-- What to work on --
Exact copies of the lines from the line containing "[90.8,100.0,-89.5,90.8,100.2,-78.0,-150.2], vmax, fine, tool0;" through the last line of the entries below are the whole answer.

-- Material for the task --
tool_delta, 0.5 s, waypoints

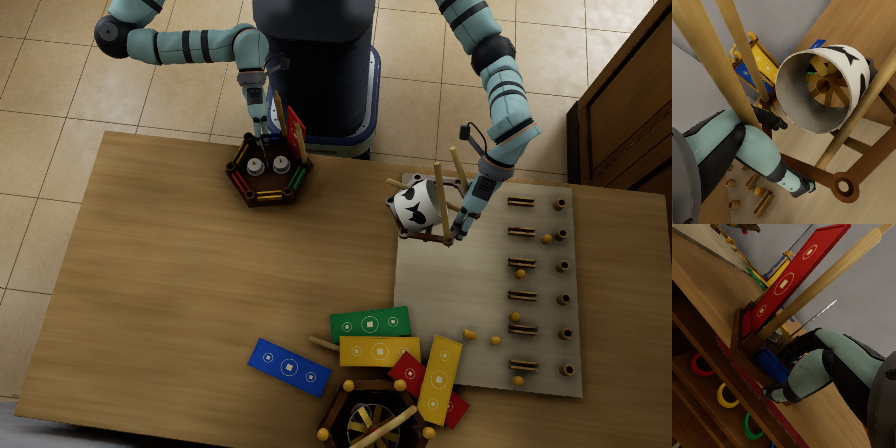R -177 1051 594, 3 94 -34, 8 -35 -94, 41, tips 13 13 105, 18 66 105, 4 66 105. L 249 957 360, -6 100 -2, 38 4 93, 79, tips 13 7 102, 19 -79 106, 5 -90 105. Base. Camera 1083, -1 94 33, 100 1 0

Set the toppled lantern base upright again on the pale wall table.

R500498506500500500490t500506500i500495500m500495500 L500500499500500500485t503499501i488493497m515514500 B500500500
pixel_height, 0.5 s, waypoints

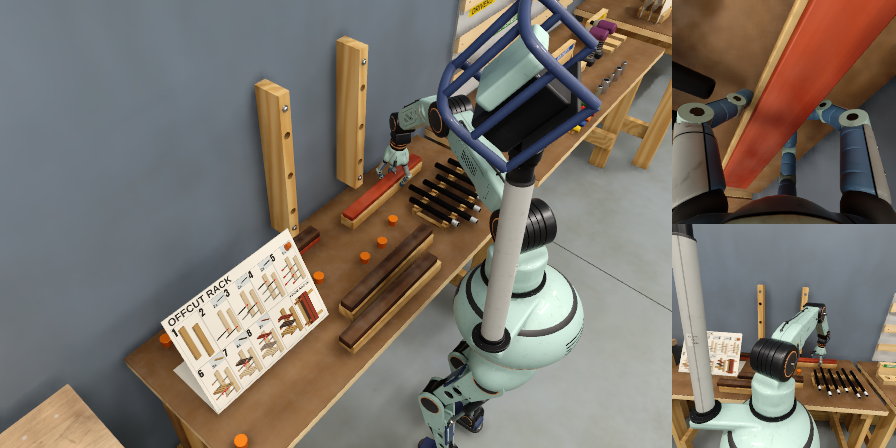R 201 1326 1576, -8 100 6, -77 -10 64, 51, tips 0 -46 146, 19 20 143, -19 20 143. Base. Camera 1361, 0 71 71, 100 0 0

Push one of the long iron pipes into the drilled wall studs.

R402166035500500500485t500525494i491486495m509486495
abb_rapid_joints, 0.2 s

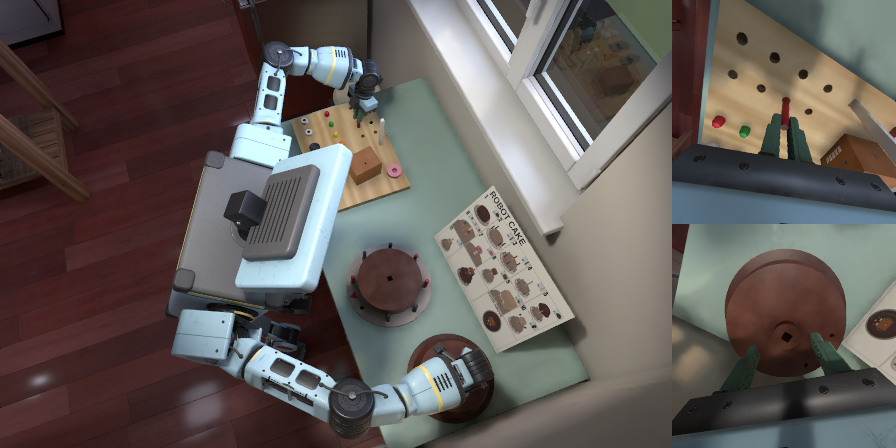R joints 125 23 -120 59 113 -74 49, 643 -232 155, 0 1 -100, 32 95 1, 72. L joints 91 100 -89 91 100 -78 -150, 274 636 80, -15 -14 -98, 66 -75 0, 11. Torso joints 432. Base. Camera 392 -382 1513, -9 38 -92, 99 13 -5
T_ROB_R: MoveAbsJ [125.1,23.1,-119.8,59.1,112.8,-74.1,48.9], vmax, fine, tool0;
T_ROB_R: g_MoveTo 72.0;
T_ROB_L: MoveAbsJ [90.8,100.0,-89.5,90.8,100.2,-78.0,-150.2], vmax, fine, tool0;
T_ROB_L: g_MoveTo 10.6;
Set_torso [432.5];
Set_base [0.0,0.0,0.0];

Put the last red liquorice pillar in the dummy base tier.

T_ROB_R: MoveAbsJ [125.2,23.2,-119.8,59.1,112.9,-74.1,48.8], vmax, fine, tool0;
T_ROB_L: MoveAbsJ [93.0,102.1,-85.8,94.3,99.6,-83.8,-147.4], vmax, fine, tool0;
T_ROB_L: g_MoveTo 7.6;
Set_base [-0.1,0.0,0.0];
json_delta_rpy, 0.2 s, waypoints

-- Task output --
T_ROB_L: MoveAbsJ [90.8,100.0,-89.5,90.8,100.2,-78.0,-150.2], vmax, fine, tool0;
T_ROB_L: g_MoveTo 10.6;
Set_torso [432.5];
Set_base [0.0,0.0,0.0];

Put the last red liquorice pillar in the dummy base tier.

T_ROB_R: MoveAbsJ [125.2,23.2,-119.8,59.1,112.9,-74.1,48.8], vmax, fine, tool0;
T_ROB_L: MoveAbsJ [93.0,102.1,-85.8,94.3,99.6,-83.8,-147.4], vmax, fine, tool0;
T_ROB_L: g_MoveTo 7.6;
Set_base [-0.1,0.0,0.0];
json_delta_rpy, 0.2 s, waypoints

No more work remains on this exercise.